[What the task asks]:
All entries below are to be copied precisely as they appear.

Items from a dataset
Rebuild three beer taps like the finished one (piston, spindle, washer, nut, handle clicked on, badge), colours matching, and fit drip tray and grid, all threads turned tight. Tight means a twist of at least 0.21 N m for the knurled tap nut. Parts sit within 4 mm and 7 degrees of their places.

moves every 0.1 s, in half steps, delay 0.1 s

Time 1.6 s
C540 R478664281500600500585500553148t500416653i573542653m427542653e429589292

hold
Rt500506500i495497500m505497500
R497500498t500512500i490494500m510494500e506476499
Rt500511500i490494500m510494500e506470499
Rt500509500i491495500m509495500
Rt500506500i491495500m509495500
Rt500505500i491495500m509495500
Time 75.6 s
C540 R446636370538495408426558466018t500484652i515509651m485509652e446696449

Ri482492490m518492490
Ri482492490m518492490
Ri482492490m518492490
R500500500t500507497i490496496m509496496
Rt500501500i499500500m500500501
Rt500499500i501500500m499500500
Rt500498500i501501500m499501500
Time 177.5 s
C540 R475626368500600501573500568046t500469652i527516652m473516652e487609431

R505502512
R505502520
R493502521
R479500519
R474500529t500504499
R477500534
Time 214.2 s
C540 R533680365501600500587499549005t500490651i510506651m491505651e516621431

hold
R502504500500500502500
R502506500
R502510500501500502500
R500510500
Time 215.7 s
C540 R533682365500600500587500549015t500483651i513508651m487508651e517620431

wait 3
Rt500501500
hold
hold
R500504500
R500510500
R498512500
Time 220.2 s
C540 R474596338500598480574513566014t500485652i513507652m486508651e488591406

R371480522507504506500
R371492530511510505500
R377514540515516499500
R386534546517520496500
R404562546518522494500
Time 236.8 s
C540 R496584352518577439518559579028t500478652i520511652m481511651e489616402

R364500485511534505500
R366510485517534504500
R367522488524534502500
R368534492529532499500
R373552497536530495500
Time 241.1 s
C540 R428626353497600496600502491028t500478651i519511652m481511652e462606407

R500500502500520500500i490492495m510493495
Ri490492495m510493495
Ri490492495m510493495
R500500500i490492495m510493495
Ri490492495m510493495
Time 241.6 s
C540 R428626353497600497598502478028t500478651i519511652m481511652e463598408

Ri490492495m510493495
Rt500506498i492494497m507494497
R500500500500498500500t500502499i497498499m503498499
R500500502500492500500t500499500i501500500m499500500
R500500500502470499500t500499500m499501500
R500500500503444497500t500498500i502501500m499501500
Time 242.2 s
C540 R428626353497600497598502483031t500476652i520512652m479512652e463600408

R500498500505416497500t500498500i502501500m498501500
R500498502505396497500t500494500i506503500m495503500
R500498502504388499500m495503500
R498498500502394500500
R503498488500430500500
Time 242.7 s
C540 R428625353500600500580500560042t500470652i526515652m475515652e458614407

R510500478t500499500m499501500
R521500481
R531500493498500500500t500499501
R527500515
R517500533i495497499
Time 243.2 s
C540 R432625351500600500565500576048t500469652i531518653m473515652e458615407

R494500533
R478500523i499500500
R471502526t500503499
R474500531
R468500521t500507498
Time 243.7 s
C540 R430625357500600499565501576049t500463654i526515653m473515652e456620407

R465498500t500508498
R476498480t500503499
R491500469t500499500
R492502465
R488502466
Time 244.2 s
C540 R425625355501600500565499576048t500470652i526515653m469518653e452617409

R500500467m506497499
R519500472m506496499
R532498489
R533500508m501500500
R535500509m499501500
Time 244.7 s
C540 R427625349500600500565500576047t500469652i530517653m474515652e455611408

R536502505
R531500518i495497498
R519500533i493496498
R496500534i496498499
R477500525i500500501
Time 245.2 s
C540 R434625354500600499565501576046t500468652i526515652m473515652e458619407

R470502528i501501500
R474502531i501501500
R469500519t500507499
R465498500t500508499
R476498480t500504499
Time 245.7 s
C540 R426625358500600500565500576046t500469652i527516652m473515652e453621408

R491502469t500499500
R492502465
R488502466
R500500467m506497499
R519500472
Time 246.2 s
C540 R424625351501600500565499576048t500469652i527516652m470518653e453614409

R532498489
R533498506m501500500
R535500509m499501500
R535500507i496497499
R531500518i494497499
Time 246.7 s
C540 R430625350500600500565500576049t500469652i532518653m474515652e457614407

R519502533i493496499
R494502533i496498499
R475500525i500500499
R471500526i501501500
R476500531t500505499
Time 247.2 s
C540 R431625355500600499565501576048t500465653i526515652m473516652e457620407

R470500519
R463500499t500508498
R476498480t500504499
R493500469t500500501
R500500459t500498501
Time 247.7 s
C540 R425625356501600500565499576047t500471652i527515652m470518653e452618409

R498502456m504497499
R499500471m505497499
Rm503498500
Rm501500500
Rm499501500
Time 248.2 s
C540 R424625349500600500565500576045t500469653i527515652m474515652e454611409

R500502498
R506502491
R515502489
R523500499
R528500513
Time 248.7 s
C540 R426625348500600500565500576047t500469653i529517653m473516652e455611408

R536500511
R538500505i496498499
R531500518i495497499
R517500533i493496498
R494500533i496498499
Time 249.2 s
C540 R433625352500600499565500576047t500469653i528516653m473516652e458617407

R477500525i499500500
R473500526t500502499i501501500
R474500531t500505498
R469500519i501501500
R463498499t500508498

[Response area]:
Rebuild three beer taps like the finished one (piston, spindle, washer, nut, handle clicked on, badge), colours matching, and fit drip tray and grid, all threads turned tight. Tight means a twist of at least 0.21 N m for the knurled tap nut. Parts sit within 4 mm and 7 degrees of their places.

moves every 0.1 s, in half steps, delay 0.1 s

Time 1.6 s
C540 R478664281500600500585500553148t500416653i573542653m427542653e429589292

hold
Rt500506500i495497500m505497500
R497500498t500512500i490494500m510494500e506476499
Rt500511500i490494500m510494500e506470499
Rt500509500i491495500m509495500
Rt500506500i491495500m509495500
Rt500505500i491495500m509495500
Time 75.6 s
C540 R446636370538495408426558466018t500484652i515509651m485509652e446696449

Ri482492490m518492490
Ri482492490m518492490
Ri482492490m518492490
R500500500t500507497i490496496m509496496
Rt500501500i499500500m500500501
Rt500499500i501500500m499500500
Rt500498500i501501500m499501500
Time 177.5 s
C540 R475626368500600501573500568046t500469652i527516652m473516652e487609431

R505502512
R505502520
R493502521
R479500519
R474500529t500504499
R477500534
Time 214.2 s
C540 R533680365501600500587499549005t500490651i510506651m491505651e516621431

hold
R502504500500500502500
R502506500
R502510500501500502500
R500510500
Time 215.7 s
C540 R533682365500600500587500549015t500483651i513508651m487508651e517620431

wait 3
Rt500501500
hold
hold
R500504500
R500510500
R498512500
Time 220.2 s
C540 R474596338500598480574513566014t500485652i513507652m486508651e488591406

R371480522507504506500
R371492530511510505500
R377514540515516499500
R386534546517520496500
R404562546518522494500
Time 236.8 s
C540 R496584352518577439518559579028t500478652i520511652m481511651e489616402

R364500485511534505500
R366510485517534504500
R367522488524534502500
R368534492529532499500
R373552497536530495500
Time 241.1 s
C540 R428626353497600496600502491028t500478651i519511652m481511652e462606407

R500500502500520500500i490492495m510493495
Ri490492495m510493495
Ri490492495m510493495
R500500500i490492495m510493495
Ri490492495m510493495
Time 241.6 s
C540 R428626353497600497598502478028t500478651i519511652m481511652e463598408

Ri490492495m510493495
Rt500506498i492494497m507494497
R500500500500498500500t500502499i497498499m503498499
R500500502500492500500t500499500i501500500m499500500
R500500500502470499500t500499500m499501500
R500500500503444497500t500498500i502501500m499501500
Time 242.2 s
C540 R428626353497600497598502483031t500476652i520512652m479512652e463600408

R500498500505416497500t500498500i502501500m498501500
R500498502505396497500t500494500i506503500m495503500
R500498502504388499500m495503500
R498498500502394500500
R503498488500430500500
Time 242.7 s
C540 R428625353500600500580500560042t500470652i526515652m475515652e458614407

R510500478t500499500m499501500
R521500481
R531500493498500500500t500499501
R527500515
R517500533i495497499
Time 243.2 s
C540 R432625351500600500565500576048t500469652i531518653m473515652e458615407

R494500533
R478500523i499500500
R471502526t500503499
R474500531
R468500521t500507498
Time 243.7 s
C540 R430625357500600499565501576049t500463654i526515653m473515652e456620407

R465498500t500508498
R476498480t500503499
R491500469t500499500
R492502465
R488502466
Time 244.2 s
C540 R425625355501600500565499576048t500470652i526515653m469518653e452617409

R500500467m506497499
R519500472m506496499
R532498489
R533500508m501500500
R535500509m499501500
Time 244.7 s
C540 R427625349500600500565500576047t500469652i530517653m474515652e455611408

R536502505
R531500518i495497498
R519500533i493496498
R496500534i496498499
R477500525i500500501
Time 245.2 s
C540 R434625354500600499565501576046t500468652i526515652m473515652e458619407

R470502528i501501500
R474502531i501501500
R469500519t500507499
R465498500t500508499
R476498480t500504499
Time 245.7 s
C540 R426625358500600500565500576046t500469652i527516652m473515652e453621408

R491502469t500499500
R492502465
R488502466
R500500467m506497499
R519500472
Time 246.2 s
C540 R424625351501600500565499576048t500469652i527516652m470518653e453614409

R532498489
R533498506m501500500
R535500509m499501500
R535500507i496497499
R531500518i494497499
Time 246.7 s
C540 R430625350500600500565500576049t500469652i532518653m474515652e457614407

R519502533i493496499
R494502533i496498499
R475500525i500500499
R471500526i501501500
R476500531t500505499
Time 247.2 s
C540 R431625355500600499565501576048t500465653i526515652m473516652e457620407

R470500519
R463500499t500508498
R476498480t500504499
R493500469t500500501
R500500459t500498501
Time 247.7 s
C540 R425625356501600500565499576047t500471652i527515652m470518653e452618409

R498502456m504497499
R499500471m505497499
Rm503498500
Rm501500500
Rm499501500
Time 248.2 s
C540 R424625349500600500565500576045t500469653i527515652m474515652e454611409

R500502498
R506502491
R515502489
R523500499
R528500513
Time 248.7 s
C540 R426625348500600500565500576047t500469653i529517653m473516652e455611408

R536500511
R538500505i496498499
R531500518i495497499
R517500533i493496498
R494500533i496498499
Time 249.2 s
C540 R433625352500600499565500576047t500469653i528516653m473516652e458617407

R477500525i499500500
R473500526t500502499i501501500
R474500531t500505498
R469500519i501501500
R463498499t500508498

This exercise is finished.